Faire face au nouveau triptyque rendement / risque / liquidité

Les fonds en euros seront-ils encore rentables demain ?

Avec plus de 80 % d’obligations en portefeuille, dont près de la moitié en titres souverains, les compagnies d’assurance sont affectées. La conséquence mécanique à long terme est de voir s’accentuer la baisse des rendements des fonds en euros. Pourtant, l’inflation est particulièrement maîtrisée. Selon les résultats provisoires de l’Institut national de la statistique et des études économiques (Insee) à mars 2017, l’indice des prix à la consommation s’élève à 1,1 % annuel. Pour mémoire, le taux global de prélèvements sociaux a pratiquement quadruplé depuis sa création en 1997, passant de 3,9 % à 12,10 % en 2010 et 15,5 % depuis 2012. Donc, si l’on considère les indications données par le site Boursier.com, un rendement de marché de 3,4 % du fonds en euros en 2010 rapporte moins à 1,49 % en rendement net de prélèvement et d’inflation que celui de 2016, qui affiche un rendement brut moyen estimé de 1,95 % et un rendement net estimé de prélèvement et d’inflation de 1,55 %. Par conséquent, le rendement de l’euro net n’est pas si faible en réalité. Il est possible d’utiliser des fonds intégrants des obligations de grandes entreprises bien notées pour améliorer le rendement.

Les avantages fiscaux liés à l’assurance vie et aux contrats de capitalisation sont-ils des gages essentiels de stabilité ?

La réponse est affirmative car retirer son argent, résilier des contrats, c’est en plus renoncer à l’antériorité des contrats et aux avantages fiscaux liés, surtout en matière successorale.

Quels contrats choisir, ces derniers limitant la liquidité des contrats et/ou leur rentabilité pour les organismes sans but lucratif (OSBL) ?

Faisant suite à l’assemblée générale de la Fédération française des sociétés d’assurance (FFSA) le 21 décembre 2010, « pour leur engagement en euros, la rémunération (taux technique et participation aux bénéfices) afférente au moins aux 12 premiers  mois n’est attribuée au contrat qu’au terme de la quatrième année suivante la souscription ; en cas de rachat partiel avant le terme de la quatrième année, cette rémunération est réduite en proportion du montant racheté par rapport à la valeur totale du contrat ». Un placement de trésorerie s’envisage donc à quatre ans à rentabilité pleine.

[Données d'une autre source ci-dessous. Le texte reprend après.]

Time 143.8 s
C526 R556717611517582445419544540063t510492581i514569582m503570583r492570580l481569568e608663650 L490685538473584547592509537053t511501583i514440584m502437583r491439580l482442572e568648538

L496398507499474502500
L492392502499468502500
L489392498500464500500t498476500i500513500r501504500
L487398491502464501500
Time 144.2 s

Certaines compagnies elles-mêmes ont rédigé des contrats dont les conditions générales prévoient des clauses de sauvegarde à comparer.

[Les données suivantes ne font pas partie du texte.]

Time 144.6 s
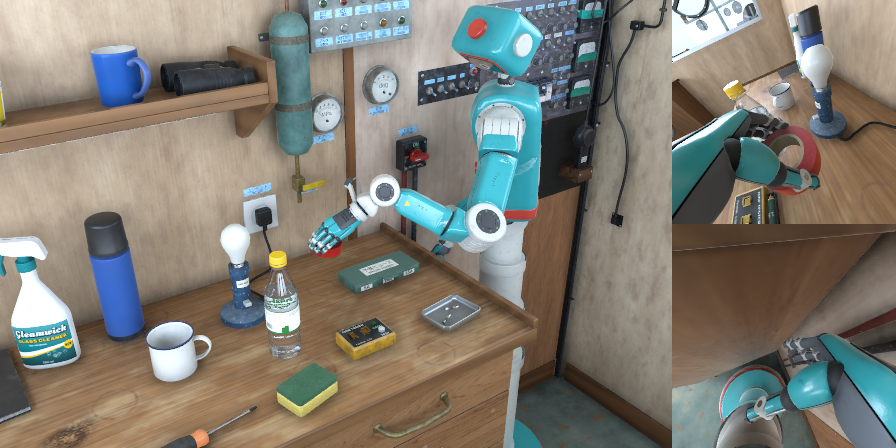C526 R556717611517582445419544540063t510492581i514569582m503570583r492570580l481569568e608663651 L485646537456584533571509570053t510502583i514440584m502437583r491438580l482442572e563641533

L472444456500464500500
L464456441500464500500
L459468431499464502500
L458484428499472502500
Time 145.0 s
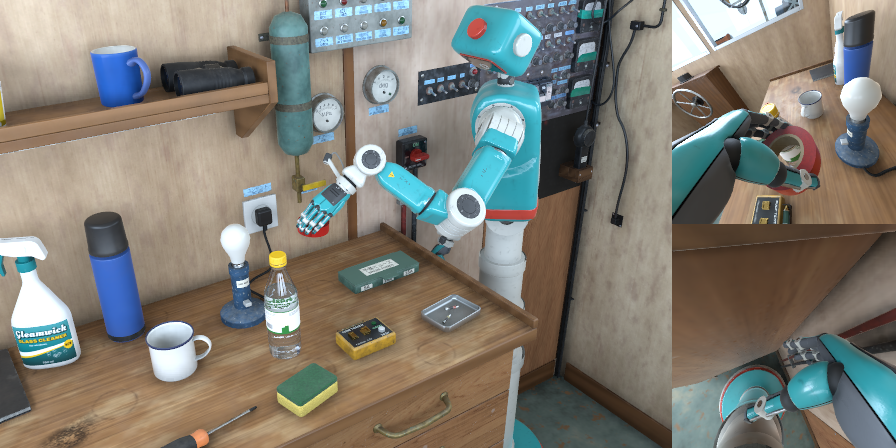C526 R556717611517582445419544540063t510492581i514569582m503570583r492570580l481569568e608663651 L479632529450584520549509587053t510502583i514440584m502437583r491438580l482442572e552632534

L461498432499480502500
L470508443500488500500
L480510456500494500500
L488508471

Alors, que faire pour la trésorerie en maturité courte ?

Utiliser les livrets, comptes à terme ou à taux progressifs, conserver les anciens contrats, diversifier ses avoirs et utiliser des fonds en euros autres que ceux dits classiques – les seuls concernés par la loi –, les remplacer par des fonds en euros de type immobilier, aux rendements plus attractifs. On observe d’ailleurs une bonne remontée des unités de compte dans les nouvelles souscriptions et versements. Selon la FFSA, en février 2017, les versements sur les supports unités de compte représentaient 6 milliards d’euros depuis le début de l’année, soit 27 % des cotisations, ce qui reste une gestion prudentielle couramment admise sur un placement à quatre ans. L’idéal est de créer des produits structurés sur mesure pour chaque structure associative, en fonction de ses spécificités et de ses objectifs, soit en capital protégé – mais les produits à barrière ne garantissent pas des risques boursiers majeurs –, soit en capital 100 % garanti à l’échéance. Une performance notable alliée à une sécurisation de long terme prend alors le relais.